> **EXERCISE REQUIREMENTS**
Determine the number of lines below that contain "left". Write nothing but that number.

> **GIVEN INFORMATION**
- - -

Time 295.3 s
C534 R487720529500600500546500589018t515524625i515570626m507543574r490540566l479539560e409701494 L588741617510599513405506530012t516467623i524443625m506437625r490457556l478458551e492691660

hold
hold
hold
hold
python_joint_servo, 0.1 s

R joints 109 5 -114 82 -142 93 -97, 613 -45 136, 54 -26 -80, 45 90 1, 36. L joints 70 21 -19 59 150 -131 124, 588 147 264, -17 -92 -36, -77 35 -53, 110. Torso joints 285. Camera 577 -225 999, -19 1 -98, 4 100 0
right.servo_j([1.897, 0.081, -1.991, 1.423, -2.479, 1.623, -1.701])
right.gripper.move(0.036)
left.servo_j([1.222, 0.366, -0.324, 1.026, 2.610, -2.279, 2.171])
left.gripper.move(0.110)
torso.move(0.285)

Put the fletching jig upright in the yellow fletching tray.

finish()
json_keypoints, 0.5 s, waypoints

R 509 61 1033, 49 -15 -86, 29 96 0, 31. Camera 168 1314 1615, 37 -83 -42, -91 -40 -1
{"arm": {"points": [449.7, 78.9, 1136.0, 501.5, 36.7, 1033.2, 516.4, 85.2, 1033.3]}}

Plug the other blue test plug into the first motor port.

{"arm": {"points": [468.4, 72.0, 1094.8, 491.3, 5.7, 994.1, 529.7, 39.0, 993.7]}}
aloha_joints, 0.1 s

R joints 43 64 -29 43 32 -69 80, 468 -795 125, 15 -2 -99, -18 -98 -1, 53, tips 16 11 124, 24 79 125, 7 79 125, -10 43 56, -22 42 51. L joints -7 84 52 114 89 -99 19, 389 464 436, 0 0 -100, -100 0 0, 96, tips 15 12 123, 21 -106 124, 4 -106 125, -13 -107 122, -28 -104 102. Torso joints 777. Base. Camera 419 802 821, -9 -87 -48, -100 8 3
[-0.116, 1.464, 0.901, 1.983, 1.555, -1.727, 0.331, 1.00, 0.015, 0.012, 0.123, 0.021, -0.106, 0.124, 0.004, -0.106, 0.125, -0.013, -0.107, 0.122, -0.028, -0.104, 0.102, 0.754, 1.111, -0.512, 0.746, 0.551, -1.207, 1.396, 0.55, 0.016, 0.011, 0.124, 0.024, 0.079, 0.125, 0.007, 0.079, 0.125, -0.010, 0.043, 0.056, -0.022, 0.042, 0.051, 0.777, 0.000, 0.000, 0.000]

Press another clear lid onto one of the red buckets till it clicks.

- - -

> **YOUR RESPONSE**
2